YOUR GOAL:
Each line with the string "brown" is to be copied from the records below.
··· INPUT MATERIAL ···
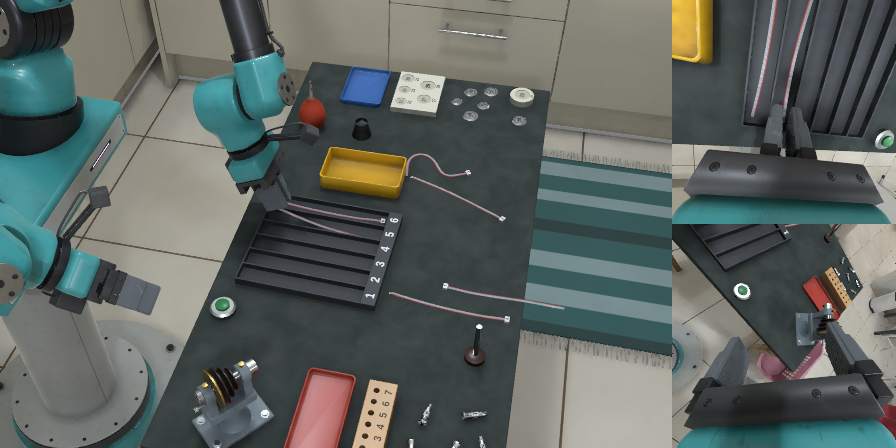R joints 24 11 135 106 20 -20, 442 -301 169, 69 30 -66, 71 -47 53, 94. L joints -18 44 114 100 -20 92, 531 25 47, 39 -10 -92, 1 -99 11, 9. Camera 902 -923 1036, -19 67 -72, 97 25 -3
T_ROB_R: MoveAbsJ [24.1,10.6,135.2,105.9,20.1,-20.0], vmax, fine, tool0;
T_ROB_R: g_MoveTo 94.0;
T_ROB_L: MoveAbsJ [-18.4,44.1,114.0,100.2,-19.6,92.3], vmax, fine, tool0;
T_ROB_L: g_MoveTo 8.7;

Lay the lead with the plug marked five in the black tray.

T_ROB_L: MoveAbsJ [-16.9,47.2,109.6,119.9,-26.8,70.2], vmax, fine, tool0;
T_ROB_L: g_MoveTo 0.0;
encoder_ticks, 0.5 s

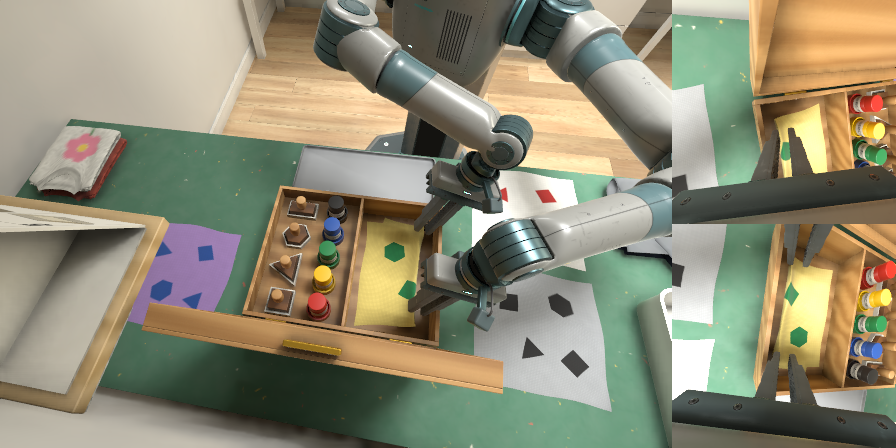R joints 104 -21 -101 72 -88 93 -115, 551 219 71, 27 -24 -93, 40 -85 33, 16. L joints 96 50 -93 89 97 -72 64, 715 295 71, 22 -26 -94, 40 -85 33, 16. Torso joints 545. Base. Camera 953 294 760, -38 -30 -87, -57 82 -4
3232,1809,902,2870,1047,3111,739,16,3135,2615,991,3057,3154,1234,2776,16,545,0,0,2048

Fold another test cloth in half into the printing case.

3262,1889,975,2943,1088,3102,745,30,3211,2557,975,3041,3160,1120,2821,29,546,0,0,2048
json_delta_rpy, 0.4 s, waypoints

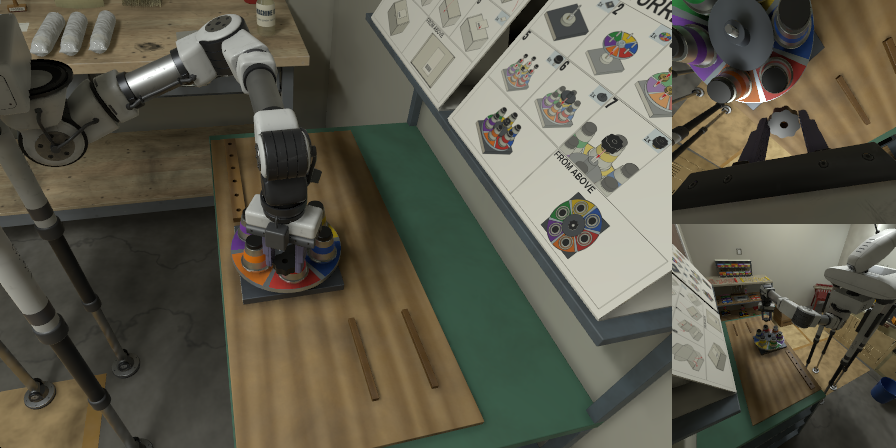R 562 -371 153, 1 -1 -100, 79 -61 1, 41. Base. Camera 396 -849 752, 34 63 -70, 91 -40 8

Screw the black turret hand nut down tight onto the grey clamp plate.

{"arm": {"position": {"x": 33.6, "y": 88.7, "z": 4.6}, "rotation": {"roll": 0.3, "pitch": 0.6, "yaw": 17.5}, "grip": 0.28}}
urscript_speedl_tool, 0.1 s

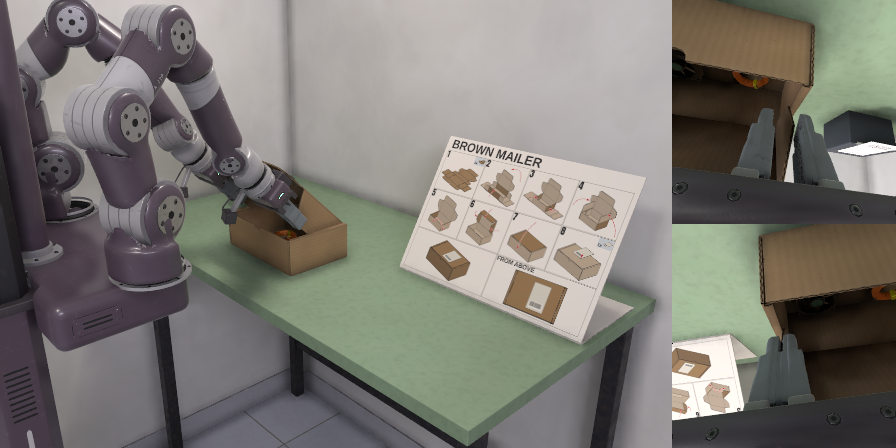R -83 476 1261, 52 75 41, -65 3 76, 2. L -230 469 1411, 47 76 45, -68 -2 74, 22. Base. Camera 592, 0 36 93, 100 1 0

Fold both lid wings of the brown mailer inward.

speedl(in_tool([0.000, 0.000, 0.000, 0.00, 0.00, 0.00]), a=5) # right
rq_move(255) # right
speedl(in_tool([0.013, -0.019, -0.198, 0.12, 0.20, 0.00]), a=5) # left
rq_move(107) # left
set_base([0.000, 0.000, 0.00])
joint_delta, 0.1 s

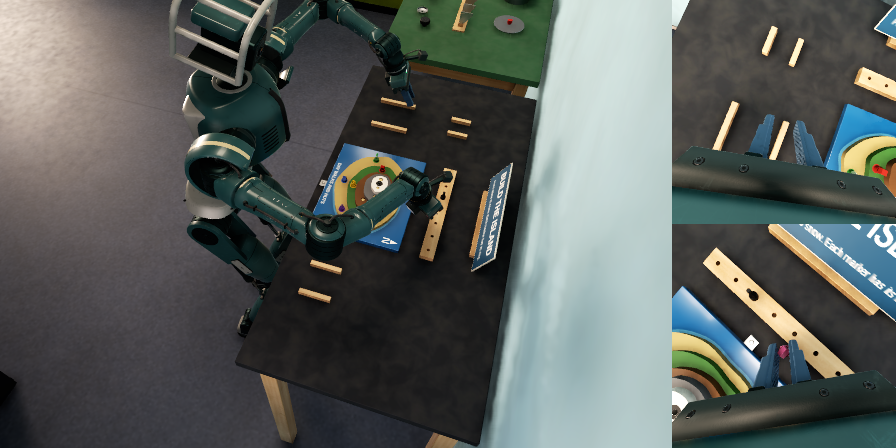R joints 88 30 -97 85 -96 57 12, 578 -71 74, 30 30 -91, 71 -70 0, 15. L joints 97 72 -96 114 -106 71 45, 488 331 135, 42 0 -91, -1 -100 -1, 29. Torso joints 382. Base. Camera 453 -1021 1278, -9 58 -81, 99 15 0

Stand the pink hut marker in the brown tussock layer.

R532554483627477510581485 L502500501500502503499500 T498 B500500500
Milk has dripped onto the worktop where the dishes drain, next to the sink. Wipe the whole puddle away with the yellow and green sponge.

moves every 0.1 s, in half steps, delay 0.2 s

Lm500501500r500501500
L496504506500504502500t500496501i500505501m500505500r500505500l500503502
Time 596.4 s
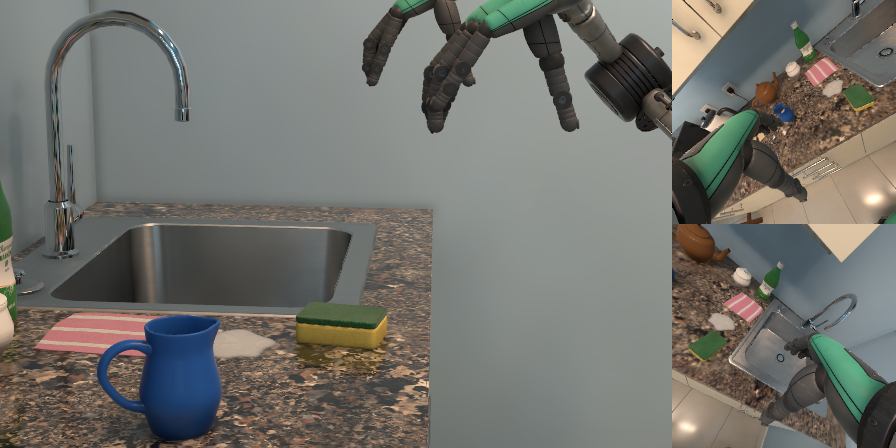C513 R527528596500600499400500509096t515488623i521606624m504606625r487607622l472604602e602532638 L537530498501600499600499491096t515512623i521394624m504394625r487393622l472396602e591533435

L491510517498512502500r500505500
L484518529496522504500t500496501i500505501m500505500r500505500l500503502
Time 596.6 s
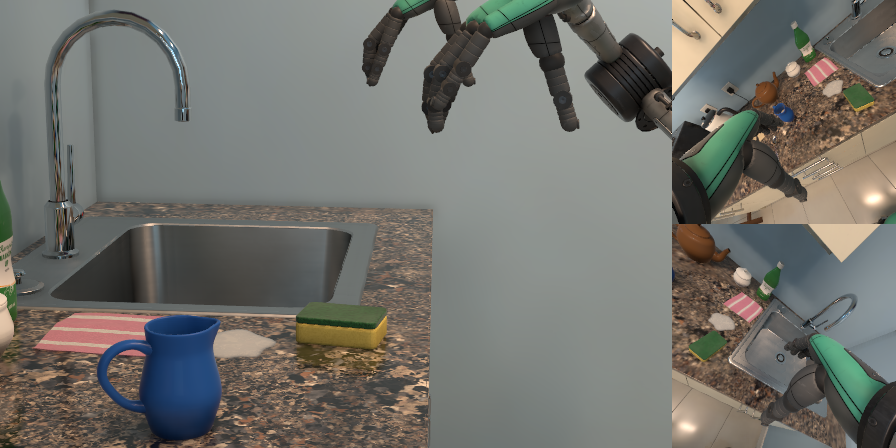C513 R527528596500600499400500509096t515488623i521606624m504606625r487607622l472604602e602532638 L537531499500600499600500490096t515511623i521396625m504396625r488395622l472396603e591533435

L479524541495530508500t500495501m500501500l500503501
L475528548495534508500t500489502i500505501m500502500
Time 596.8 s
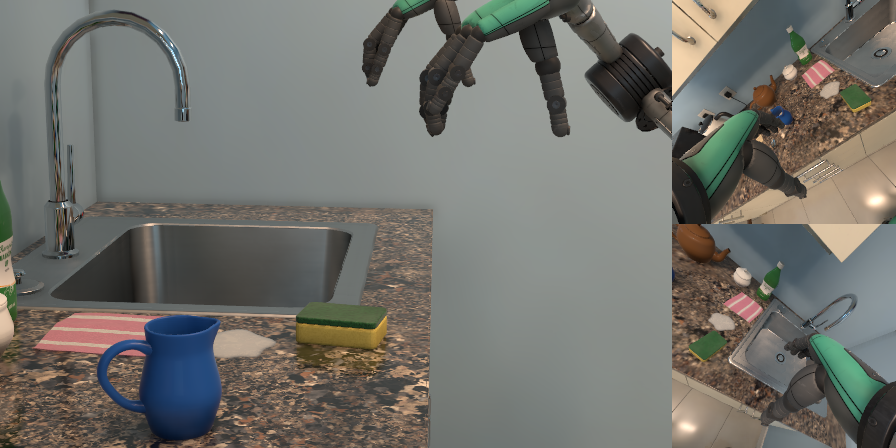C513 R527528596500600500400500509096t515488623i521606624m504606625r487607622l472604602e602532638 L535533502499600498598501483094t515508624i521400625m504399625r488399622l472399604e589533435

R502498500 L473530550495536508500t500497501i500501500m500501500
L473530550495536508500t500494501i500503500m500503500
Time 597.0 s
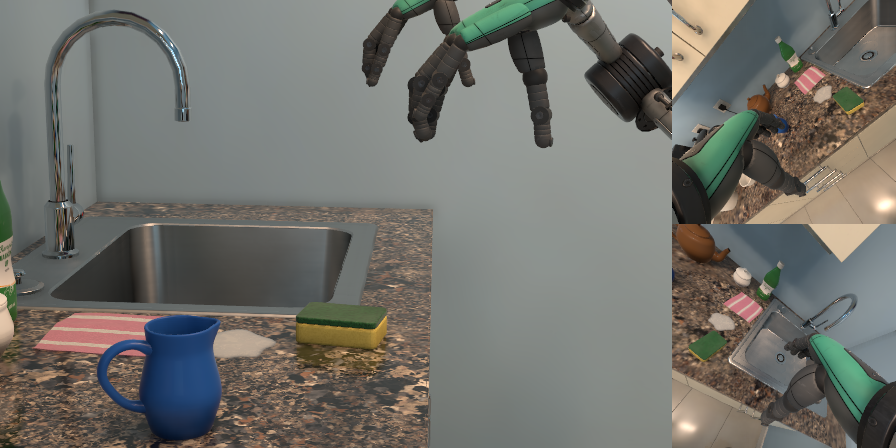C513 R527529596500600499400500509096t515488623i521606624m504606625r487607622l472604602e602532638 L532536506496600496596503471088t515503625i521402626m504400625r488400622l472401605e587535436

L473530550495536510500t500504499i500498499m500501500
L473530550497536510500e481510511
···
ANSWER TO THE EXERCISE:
Fold both lid wings of the brown mailer inward.
Stand the pink hut marker in the brown tussock layer.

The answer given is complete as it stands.